Tutorial - Mapping a dataset with integrated features - v2
We will use the CheS-Mapper application to visualize a dataset using the molecular properties stored in the dataset.
The dataset endpoint is Caco-2 permeation, which is - according to the authors - correlated to simple molecular properties (http://pubs.acs.org/doi/suppl/10.1021/ci049884m). The authors provide 100 structural diverse compounds (We joined the 77 training compounds and 23 test compounds to a single dataset). Five numeric features are available in the dataset. One of the features is the actual endpoint Caco-2 permeability (feature name in the datset: caco2). The remaining four molecular descriptors are: experimental distribution coefficient (logD), high charged polar surface area (HCPSA), radius of gyration (rgyr), and fraction of rotatable bonds (fROTB). The authors use these four features to build a QSAR model to predict Caco-2 permeation.
We will verify that the properties are correlated, and detect a compound that is not described well by the authors QSAR model.
CheS-Mapper Wizard Settings
The wizard, for configuring the Chemical-Space Mapping, opens up when the software starts (Run CheS-Mapper). A copy of the dataset is available here: http://opentox.informatik.uni-freiburg.de/ches-mapper/data/caco2.sdf. To directly load the dataset into the application (without downloading the file first), press 'Open file' in the first wizard step and copy the dataset link into the text-field. The dataset properties indicate that 100 compounds have been loaded successfully, including 7 properties and 3D structural data. Hence, skip 3D structure generation in the second wizard step (by selecting 'No 3D Structure Generation'). In the third wizard step, double click on the feature node with the label 'Included in Dataset', and select the above mentioned four properties (HCPSA, fROTB, logD, and rgyr). This is done by simply selecting the feature and clicking the 'Add feature' button: the feature will be listed in the 'Selected Features' list on the top right. Take care to not select the actual endpoint caco2. We will use default settings for steps wizard step four, five and six, so you can press the 'Start mapping' button right-away. This will apply no clustering, default embedding (Principal Component Analysis), and no cluster alignment (as the compounds are too structural diverse).
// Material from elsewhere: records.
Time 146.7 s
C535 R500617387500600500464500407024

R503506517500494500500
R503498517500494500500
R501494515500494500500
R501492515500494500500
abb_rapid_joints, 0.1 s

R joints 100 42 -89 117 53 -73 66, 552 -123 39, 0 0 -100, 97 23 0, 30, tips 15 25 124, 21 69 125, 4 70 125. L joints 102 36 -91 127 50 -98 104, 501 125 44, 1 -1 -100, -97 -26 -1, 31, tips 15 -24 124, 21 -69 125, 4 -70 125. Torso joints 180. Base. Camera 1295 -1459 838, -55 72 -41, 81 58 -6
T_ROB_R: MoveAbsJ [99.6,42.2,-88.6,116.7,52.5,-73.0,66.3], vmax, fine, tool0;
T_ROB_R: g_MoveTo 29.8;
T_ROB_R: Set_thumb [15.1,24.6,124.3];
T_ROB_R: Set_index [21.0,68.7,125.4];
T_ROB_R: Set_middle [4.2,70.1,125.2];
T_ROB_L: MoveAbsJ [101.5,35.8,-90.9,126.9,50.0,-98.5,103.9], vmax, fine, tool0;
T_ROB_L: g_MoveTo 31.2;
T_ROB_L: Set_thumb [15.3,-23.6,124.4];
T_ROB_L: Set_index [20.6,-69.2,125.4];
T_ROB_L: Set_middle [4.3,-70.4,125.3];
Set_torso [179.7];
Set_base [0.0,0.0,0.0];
When the mapping process has finished, the CheS-Mapper Viewer shows up.
3D viewer organization
The dataset is mapped into 3D space and located in the center. At the top left, a compound list is available to select compounds. At the top right, the dataset properties are shown, including the embedding quality. The embedding quality is excellent, as the PCA had to reduce the number of dimensions only by 1 (from 4 molecular descriptors to 3 dimensions). Furthermore, the mean feature values for the whole dataset are listed (+- standard deviation).
We highlight the features that have been used for embedding and clustering by selecting the feature in the bottom left drop-down menu (or clicking on the feature in the list on the righthand side). The figure below shows the dataset with logD selected. As logD was selected in the third wizard step, it was employed for the dimensional reduction into 3D space, and compounds with similar values are close to each other. The same holds for the other 3 features. Take note that the compound list is sorted according to the feature value.
Highlighting the endpoint (Inspecting the activity landscape)
For highlighting the endpoint (see screenshot below), we changed the depiction of compounds to Dots. Keep in mind that the endpoint was not used as input for the embedding algorithm. Selecting the endpoint shows the activity landscape for this dataset. Overall, compounds that are close to each other tend to have a similar caco2 value. We can conclude, that the endpoint is indeed correlated to the feature values.
However, the landscape is not entirely smooth. In the screenshot, we have selected the compound pirenzepine that attracts our attention because it is colored in blue (due to a relatively low endpoint value of -6.35, see histogram at the bottom right), compared to its neighbors.
Inspect neighbors of a compound
By selecting the compound pirenzepine and pressing ALT + d, we can detect it's neighbors, the compounds that are most similar to this compound based on the feature values. The compound list is now sorted according to the distance to pirenzepine and allows us to select the nearest neighbors (select top compound in the list, hold down shift and click on the 10th compound).
By clicking the small filter button (next to the compound list), all unselected compounds are filtered out. This allows a easier comparison of a small group of compounds. In the screenshot below, we have highlighted the endpoint again, switched the depiction to Balls&Sticks, and enabled sphere highlighting.
Automatically detect activity cliffs
Pirenzepine is part of an activity cliff in the activity landscape. For large datasets, where no perfect 3D Embedding is feasible, it is harder to visually detect activity cliffs. CheS-Mapper can compute cliffs automatically. Select Activity Cliffs... in the Edit-Menu, select caco2 as endpoint and press ok. It is no surprise that the already discovered compound has the highest Activity Cliff value.